Solarstrom kommt nicht immer vom Dach
Die in diesem Jahr umfangreichste Baumaßnahme der Wohnungsgenossenschaft „Aufbau“ Merseburg eG geht derzeit im Lippeweg in Merseburg-West über die Bühne. Die mit rund 370.000 Euro veranschlagte Balkonsanierung am Haus Nummer 24-30 ist nicht nur arbeits- und kostenintensiv, mit ihr geht das Wohnungsunternehmen erstmalig neue Wege, denn jede Wohnung in diesem Wohnblock (außer Dachgeschoss) erhält mit der neuen Balkonverkleidung automatisch auch ein eigenes Balkonkraftwerk „mitgeliefert“.
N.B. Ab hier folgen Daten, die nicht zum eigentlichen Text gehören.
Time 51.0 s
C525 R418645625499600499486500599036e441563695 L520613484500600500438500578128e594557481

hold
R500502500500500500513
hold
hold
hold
Den damit erzeugten Strom aus Sonnenenergie können die Mieter, die sich lediglich als Betreiber der Anlage anmelden, selbst nutzen. Die Anmeldung ist kostenfrei möglich.
Neu und besonders ist dabei auch die Art und Weise, wie die Balkone saniert werden. Neu ist, dass die qualitativ hochwertigen, in Sachsen produzierten PV-Module „Stromerzeuger“ und Balkonverkleidung in einem sind. Sie ersetzen sozusagen die alten, tonnenschweren Beton-Bauelemente direkt und müssen nicht vormontiert werden.
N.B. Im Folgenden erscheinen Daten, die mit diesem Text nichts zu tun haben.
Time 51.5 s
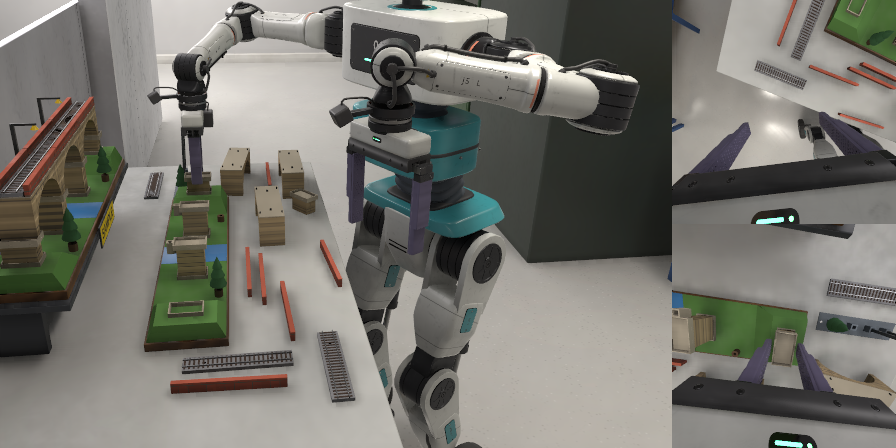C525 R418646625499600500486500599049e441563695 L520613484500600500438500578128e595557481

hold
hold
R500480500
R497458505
Die leicht bläulich schimmernden Glas-Module werden mit einem aus Aluminium gefertigten Bauteil kombiniert, dessen moderne Optik sehr gut zu den Photovoltaik-Platten passt. Integriert in dieses Lochmuster-Blech und die Module ist ein kleiner, flacher Wechselrichter. Über das Ganze kommt ein flachkantiger Handlauf aus Stahl. Das alles war von Philip Roppelt, Geschäftsführer der Prisma GmbH, beim Vorort-Termin auf der Baustelle Anfang April zu erfahren. Das Unternehmen mit Sitz in Halle wird den Modulanbau übernehmen und kommt damit ebenso aus der mitteldeutschen Region, wie der Hersteller Solarwatt aus Dresden.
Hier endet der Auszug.